3 Technical Details & Construction

This section details the methodology used to construct the Business Sentiment Index (BSI), covering both overall sentiment analysis and topic-specific sentiment extraction. It outlines the use of the Loughran and McDonald (2011) dictionary for measuring sentiment in business news and explains how the Latent Dirichlet Allocation (LDA) model is applied to identify relevant topics. Additionally, it describes how topic-specific BSIs are derived and discusses the rationale behind the selection of the optimal number of topics for analysis.

3.1 Overall Business Sentiment Analysis

The overall sentiment of business news is measured using the Loughran and McDonald (2011) (LM) dictionary, which is specifically designed to tailor word classifications for corporate and financial contexts. Unlike general-purpose sentiment dictionaries, the LM dictionary adjusts the classification of financial terms that might otherwise be misinterpreted as negative (e.g., “liability” and “capital”) and refines positive and uncertain wording to better reflect the unique language used in regulatory filings, earnings announcements, and media coverage of firms.

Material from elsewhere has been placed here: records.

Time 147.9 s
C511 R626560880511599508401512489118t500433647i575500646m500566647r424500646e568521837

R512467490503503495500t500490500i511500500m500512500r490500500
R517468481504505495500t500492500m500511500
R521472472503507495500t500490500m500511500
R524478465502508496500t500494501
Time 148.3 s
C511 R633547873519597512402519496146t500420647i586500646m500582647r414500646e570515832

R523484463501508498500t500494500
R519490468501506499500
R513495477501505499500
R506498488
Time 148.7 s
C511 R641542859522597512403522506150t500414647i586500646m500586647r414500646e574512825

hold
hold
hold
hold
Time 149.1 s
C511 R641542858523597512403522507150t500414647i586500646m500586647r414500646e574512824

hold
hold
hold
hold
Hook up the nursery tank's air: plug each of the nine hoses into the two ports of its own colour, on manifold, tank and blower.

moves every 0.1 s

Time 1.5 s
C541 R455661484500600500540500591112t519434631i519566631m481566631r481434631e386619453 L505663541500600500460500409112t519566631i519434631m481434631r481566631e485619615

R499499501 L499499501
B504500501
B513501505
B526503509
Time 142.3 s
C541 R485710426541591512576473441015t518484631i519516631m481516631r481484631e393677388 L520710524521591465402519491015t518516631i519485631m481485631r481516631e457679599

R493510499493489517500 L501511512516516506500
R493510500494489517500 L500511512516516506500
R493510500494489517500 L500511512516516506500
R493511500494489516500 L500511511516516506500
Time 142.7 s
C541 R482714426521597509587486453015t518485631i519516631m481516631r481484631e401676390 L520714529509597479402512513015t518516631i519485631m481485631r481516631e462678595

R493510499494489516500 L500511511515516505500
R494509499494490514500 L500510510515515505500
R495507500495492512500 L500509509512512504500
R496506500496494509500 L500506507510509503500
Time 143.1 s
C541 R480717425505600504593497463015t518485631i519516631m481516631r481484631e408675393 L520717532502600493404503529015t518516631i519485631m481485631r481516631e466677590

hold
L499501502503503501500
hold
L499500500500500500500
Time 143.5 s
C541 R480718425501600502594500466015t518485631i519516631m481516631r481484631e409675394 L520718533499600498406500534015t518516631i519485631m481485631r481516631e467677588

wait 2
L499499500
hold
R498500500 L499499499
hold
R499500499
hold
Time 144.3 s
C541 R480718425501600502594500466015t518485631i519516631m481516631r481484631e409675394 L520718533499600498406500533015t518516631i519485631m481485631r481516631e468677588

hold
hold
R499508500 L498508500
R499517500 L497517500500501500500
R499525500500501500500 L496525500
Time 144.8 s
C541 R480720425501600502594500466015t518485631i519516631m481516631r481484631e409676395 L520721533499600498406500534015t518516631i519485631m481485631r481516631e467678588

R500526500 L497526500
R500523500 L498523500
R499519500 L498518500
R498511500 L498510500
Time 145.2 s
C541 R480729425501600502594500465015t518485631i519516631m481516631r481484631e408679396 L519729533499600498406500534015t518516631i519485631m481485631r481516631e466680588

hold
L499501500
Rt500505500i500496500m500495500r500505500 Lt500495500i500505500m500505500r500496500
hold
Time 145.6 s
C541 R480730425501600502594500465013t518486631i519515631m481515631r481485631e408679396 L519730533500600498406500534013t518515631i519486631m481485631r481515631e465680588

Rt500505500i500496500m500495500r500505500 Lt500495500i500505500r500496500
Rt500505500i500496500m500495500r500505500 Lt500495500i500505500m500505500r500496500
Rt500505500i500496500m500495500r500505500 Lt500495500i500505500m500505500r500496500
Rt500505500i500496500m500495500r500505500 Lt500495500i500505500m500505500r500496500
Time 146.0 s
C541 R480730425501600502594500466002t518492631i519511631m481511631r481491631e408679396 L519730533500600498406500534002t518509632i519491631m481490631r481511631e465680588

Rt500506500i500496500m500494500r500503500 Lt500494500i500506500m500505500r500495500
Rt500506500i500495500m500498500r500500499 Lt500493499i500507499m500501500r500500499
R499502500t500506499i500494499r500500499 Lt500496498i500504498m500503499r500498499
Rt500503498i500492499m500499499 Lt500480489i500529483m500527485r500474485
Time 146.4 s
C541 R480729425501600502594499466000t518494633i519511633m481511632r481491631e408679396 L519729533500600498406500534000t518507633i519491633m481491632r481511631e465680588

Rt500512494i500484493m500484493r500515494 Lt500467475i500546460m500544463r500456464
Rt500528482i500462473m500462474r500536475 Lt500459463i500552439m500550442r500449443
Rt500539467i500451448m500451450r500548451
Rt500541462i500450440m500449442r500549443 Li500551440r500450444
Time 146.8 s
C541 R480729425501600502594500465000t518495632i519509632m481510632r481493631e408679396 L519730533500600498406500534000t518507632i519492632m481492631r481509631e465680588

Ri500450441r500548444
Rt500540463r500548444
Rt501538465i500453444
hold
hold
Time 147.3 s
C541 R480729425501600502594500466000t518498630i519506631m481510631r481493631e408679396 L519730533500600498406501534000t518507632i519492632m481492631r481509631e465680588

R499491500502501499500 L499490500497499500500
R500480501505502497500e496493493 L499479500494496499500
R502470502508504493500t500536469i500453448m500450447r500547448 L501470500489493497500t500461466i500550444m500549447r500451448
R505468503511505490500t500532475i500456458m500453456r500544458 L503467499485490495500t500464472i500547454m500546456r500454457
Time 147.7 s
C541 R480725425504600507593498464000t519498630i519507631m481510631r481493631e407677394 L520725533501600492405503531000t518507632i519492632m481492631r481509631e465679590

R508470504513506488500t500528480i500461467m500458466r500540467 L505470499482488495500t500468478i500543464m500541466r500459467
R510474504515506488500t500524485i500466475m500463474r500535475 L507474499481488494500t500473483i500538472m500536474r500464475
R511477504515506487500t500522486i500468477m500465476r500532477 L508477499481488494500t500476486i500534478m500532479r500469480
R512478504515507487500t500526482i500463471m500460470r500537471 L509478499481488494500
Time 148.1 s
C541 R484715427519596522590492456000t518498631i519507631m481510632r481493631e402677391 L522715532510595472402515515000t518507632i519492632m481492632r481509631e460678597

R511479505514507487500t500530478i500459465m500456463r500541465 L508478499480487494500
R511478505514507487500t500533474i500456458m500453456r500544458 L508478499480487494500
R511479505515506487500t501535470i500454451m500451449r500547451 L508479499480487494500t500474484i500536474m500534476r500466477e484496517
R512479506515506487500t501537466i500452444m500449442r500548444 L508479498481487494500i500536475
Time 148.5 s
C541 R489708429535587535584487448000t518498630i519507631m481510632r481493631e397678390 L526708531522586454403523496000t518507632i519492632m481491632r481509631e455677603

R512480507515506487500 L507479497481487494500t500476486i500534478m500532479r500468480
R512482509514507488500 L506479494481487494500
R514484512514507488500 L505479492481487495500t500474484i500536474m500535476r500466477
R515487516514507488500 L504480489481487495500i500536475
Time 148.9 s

In practice, each article’s sentiment score is calculated by taking the difference between its count of positive and negative words and dividing this difference by the total word count in the article. These article-level sentiment scores are then averaged for each month and multiplied by one hundred to produce the monthly Business Sentiment Index (BSI), expressed in percentage terms. This index is designed to capture fluctuations in the tone of business reporting over time.

Figure 3a: Overall Business Sentiment Index (monthly series)
The line chart tracks monthly business sentiment in Scotland from 2006 to 2024. Sentiment fluctuates over time, with the lowest point (-1.12%) in October 2013, indicating heightened negativity in business news.

Notes: The figure plots the monthly series of the Overall Business Sentiment Index covering the period from January 1, 2006, to September 30, 2024, and constructed using Factiva data.

For example, as shown in Figure 3a, the BSI value of -1.12% in October 2013 (the lowest in our sample) indicates that the count of negative words exceeded positive words by a proportion equivalent to 1% of the total word count in the relevant articles of that month, reflecting an overall negative sentiment in business news. Compared to the previous month’s BSI score of -0.64%, the sentiment in October 2013 was approximately twice as negative, declining by 0.5 percentage points. In numerical terms, this means that, relative to September 2013, the proportion of negative words exceeding positive words increased by an additional 0.5 percentage points of the total word count.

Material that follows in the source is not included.